The seven KiwiSaver mistakes quietly costing Kiwis money in 2026, from missed contributions to panic-switching and the wrong PIR, plus a one-line fix for each and a self-audit.
Most KiwiSaver mistakes are not dramatic. They are quiet, made once, and left to compound for years. A wrong tax rate ticked at sign-up. A default fund nobody ever revisited. A contribution that stopped during a tight month and never restarted. None of them feel like a problem today, which is exactly why they cost so much by the time you notice.
These are the seven most common KiwiSaver mistakes NZ savers make. For each one there is a one-line fix, and the article ends with a seven-point self-audit you can run in about ten minutes.
TL;DR: The single biggest mistake is contributing under $1,042.86 a year and missing the full $260.72 of free government money. 13 The other common KiwiSaver mistakes in 2026 are sitting in a default or conservative fund too long, panic-switching to cash, ignoring fees, the wrong PIR, forgetting KiwiSaver in a first-home plan, and "set and forget".
The 7 mistakes and their fixes at a glance
Here is the whole article in one table. Each row links to the section below.
| Mistake | What it costs | The fix | Where to check |
|---|---|---|---|
| 1. Not contributing enough | Up to $260.72/yr in free government money 3 | Hit $1,042.86 by 30 June 1 | IRD myIR |
| 2. Default / conservative too long | Several percentage points p.a. of returns over decades (illustrative) 1516 | Match fund to your timeframe | Sorted Smart Investor |
| 3. Panic-switching to cash | Locks in losses; misses the rebound | Pick a fund you can hold through a fall | Your provider statement |
| 4. Never checking fees | A 1%+ fee gap drags balances for life 11 | Compare your annual fund charge | Smart Investor fee column |
| 5. Wrong PIR | Over- or under-paying PIE tax 67 | Confirm your rate against the thresholds | IRD PIR tool |
| 6. Forgetting KiwiSaver in a first-home plan | Missed deposit; failed eligibility | Check the 3-year / $1,000 rules early 12 | Kainga Ora |
| 7. Set and forget for 20 years | Drift, wrong risk, stale details | Book an annual review | Your adviser |
Sources: FMA KiwiSaver Annual Report 2025; IRD; Kainga Ora; illustrative provider/category fee and return figures (see References).
Mistake 1: Not contributing (or contributing too little for the match)
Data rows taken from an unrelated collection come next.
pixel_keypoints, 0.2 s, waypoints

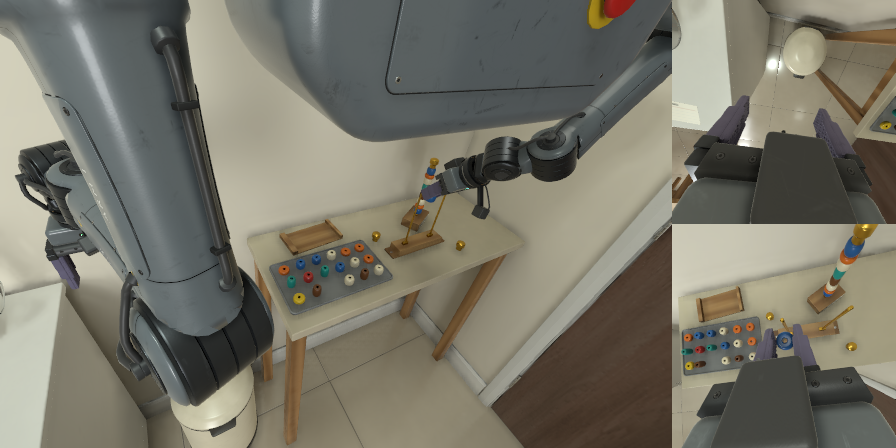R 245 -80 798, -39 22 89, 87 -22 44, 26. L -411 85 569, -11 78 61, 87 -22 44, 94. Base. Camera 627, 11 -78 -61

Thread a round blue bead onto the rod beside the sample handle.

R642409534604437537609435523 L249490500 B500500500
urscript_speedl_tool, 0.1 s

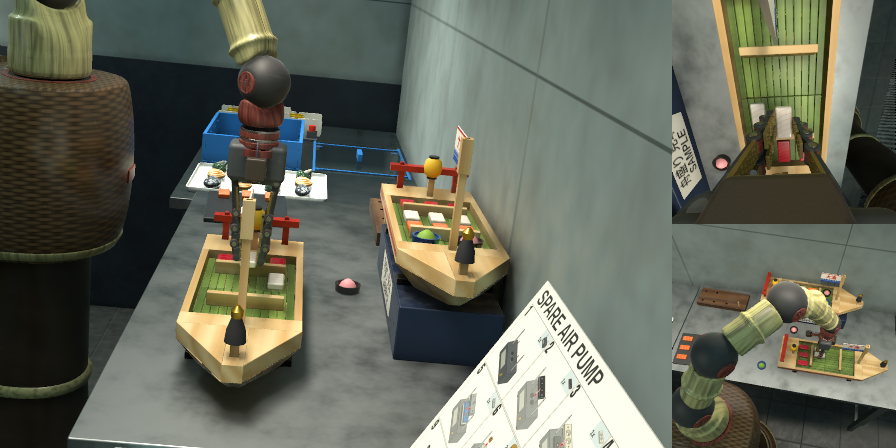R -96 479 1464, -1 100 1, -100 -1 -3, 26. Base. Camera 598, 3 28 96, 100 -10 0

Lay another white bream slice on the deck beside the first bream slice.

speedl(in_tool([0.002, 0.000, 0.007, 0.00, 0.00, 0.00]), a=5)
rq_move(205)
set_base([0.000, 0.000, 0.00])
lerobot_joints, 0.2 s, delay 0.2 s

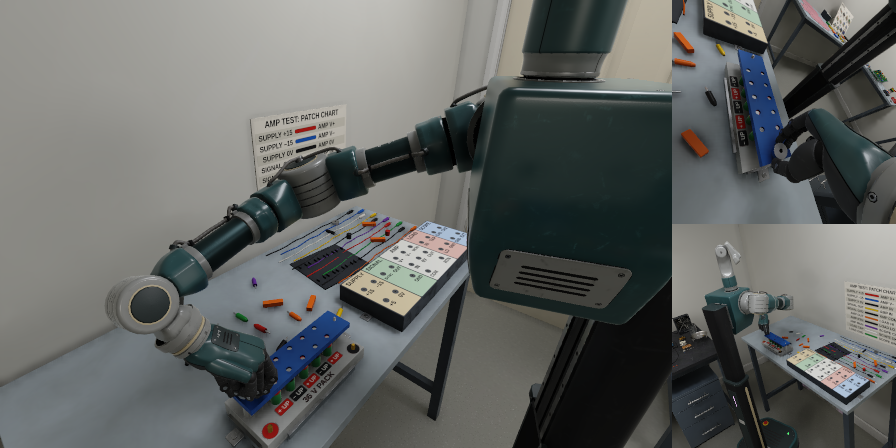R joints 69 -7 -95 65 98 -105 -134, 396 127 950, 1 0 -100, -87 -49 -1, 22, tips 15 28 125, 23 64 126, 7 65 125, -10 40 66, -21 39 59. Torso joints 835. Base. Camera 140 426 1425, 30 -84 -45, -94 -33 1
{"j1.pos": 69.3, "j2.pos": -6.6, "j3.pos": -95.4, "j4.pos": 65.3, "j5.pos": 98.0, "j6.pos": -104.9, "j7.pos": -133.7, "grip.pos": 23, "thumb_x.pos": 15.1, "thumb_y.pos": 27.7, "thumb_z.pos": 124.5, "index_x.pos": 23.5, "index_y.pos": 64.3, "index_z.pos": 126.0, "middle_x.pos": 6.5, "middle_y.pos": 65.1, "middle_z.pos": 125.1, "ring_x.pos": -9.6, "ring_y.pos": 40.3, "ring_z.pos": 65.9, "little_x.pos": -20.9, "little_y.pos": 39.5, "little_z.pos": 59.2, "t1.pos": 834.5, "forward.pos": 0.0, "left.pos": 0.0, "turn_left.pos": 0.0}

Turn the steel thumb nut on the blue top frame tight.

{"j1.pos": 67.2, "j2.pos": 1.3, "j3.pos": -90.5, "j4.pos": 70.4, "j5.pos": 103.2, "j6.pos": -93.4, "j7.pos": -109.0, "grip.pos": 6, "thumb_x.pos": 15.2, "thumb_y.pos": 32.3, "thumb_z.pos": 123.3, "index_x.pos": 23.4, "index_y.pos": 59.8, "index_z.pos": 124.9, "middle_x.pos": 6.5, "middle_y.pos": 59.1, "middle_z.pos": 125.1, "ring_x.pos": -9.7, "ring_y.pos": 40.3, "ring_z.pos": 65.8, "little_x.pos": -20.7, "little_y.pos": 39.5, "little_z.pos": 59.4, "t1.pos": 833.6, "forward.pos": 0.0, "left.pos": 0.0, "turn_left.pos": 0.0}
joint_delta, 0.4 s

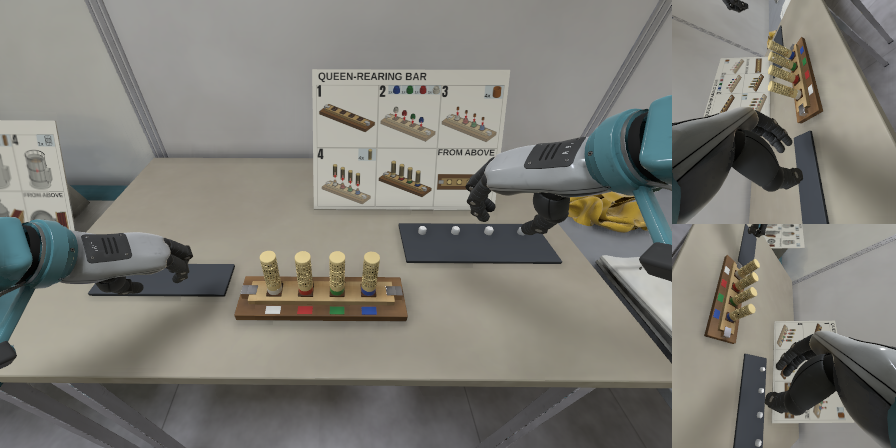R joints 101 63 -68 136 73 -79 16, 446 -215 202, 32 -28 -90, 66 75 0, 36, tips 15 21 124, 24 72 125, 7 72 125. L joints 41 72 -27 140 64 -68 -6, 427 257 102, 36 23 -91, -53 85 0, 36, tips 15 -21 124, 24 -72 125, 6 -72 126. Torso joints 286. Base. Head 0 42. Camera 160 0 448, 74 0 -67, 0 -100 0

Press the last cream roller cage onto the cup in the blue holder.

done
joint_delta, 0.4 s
This is the most common KiwiSaver mistake. To receive the full government contribution you need to put in at least $1,042.86 of your own money between 1 July and 30 June each year. 1 Do that, and the government adds 25 cents per dollar, up to a maximum of $260.72. 23
That maximum dropped this year. From 1 July 2025 the rate was cut from 50c to 25c per dollar, halving the old $521.43 top-up to $260.72. 23 Anyone earning over $180,000 in taxable income no longer qualifies at all. 4 The number is smaller than it used to be, but it is still a guaranteed return on the first $1,042.86 you contribute, which no fund can match.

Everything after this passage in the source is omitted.